Tiang dan kerangka langgar saat itu terbuat dari bambu/ kayu.

Begitu juga dengan dinding, berupa gedhek/ gebyok.

Gedhek merupakan anyaman dari bambu. Karena tinggal di desa, banyak pohon bambu sehingga biaya yang murah untuk membuat bangunan adalah dari bambu.

Langgar yang agak bagus bukan dari bambu, tapi kayu. Biasanya disebut gebyok.

Kedua bahan ini ramah lingkungan, sehingga resikonya mudah dimakan rayap.

Suasana langgar dengan bahan bambu/ kayu sangat adem semriwing. Banyak celah. Udara bisa bebas keluar masuk.

Lantai juga terbuat dari kayu atau anyaman rembulung


Langgar dengan lantai berbahan kayu, biasanya di desain model panggung. Agar lantai tidak bersentuhan dengan tanah langsung. Desain ini untuk mencegah rayap melahap habis bangunan yang terbuat dari kayu.

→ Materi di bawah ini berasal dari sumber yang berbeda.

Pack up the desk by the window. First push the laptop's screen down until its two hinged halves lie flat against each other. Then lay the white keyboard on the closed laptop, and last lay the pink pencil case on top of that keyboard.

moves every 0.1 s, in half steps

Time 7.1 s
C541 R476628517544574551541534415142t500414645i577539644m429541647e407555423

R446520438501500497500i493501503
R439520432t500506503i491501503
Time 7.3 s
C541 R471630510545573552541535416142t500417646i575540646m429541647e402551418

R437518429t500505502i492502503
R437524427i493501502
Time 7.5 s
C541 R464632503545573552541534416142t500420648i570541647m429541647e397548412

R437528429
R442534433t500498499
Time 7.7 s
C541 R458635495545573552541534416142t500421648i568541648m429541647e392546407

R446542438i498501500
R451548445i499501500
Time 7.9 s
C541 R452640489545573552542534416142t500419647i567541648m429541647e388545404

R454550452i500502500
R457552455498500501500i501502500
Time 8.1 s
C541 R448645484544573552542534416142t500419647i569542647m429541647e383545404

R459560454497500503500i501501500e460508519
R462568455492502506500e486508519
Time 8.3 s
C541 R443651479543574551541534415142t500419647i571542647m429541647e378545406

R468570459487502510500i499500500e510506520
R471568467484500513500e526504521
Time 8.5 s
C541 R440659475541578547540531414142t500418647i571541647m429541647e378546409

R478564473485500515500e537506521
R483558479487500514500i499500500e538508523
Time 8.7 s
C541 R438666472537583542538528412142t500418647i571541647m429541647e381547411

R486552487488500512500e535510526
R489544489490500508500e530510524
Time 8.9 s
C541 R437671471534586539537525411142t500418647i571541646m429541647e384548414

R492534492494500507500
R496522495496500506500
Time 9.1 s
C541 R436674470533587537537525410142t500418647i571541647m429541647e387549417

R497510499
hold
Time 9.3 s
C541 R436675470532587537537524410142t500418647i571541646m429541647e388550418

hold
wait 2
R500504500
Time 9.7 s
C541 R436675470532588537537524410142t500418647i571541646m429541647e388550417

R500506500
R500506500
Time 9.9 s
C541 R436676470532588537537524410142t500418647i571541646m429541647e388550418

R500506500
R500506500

Lalu, ada juga langgar yang tidak model panggung. Jaman segitu sangat jarang lantai plester, apalagi keramik. Seperti mustahil.

Lantai tanah biasanya di beri alas anyaman rembulung. Rembulung sering disebut rumbia. Sejenis tanaman palem-paleman penghasil sagu.

Kelihatannya unik, dengan warna coklat mengkilat.

Anti rayap lagi. Rayap gak doyan makan anyaman rembulung.

Bermain di langgar itu biasa


Langgar seolah tak pernah sepi. Ketika bukan jam shalat, pintu masih dibuka lebar. Anak-anak boleh masuk di teras. Sambil selonjoran, bermain ringan.

Beda dengan sekarang, mushola dengan bangunan megah tapi sepi anak-anak. Tak jarang, mushola dikunci rapat-rapat.

Banyak alasan adanya perubahan ini.

Sekarang, banyak pencuri yang mengincar perkakas dan kas mushola. Intinya demi keamanan.

Atau alasan lain.

Langgar untuk tidur malam


Banyak anak-anak dan remaja tidur di langgar waktu malam. Menginap.

Terutama waktu ada hari besar. Takbiran misalnya. Atau pas puasaan. Ramainya langgar saat malam hari.

Ada jadwal bangunkan orang untuk masak dan sahur. Imsak juga. Kadang keliling pakai kentongan. Melewati tiap rumah.

Kondisi gelap karena minimnya listrik. Kadang kami menggunakan alat bantu penerangan. Berupa obor. Atau senter baterai kalau lagi ada uang beli baterai.
Suasana langgar
Ilustrasi anak bawa obor. Foto: merdeka.com

Tidur di langgar bareng-bareng. Sarung untuk shalat, kadang kami pakai untuk kemul tidur. Tak jarang juga banyak yang usil. Yang tidur duluan pasti kena jebakan. Apa saja jebakannya. Kadang kaki si A di tali dengan kaki si B. Kadang mukena dibentuk seperti pocong, diletakkan di atas yang tidur. Lampu dimatikan. Saat bangun biar kaget.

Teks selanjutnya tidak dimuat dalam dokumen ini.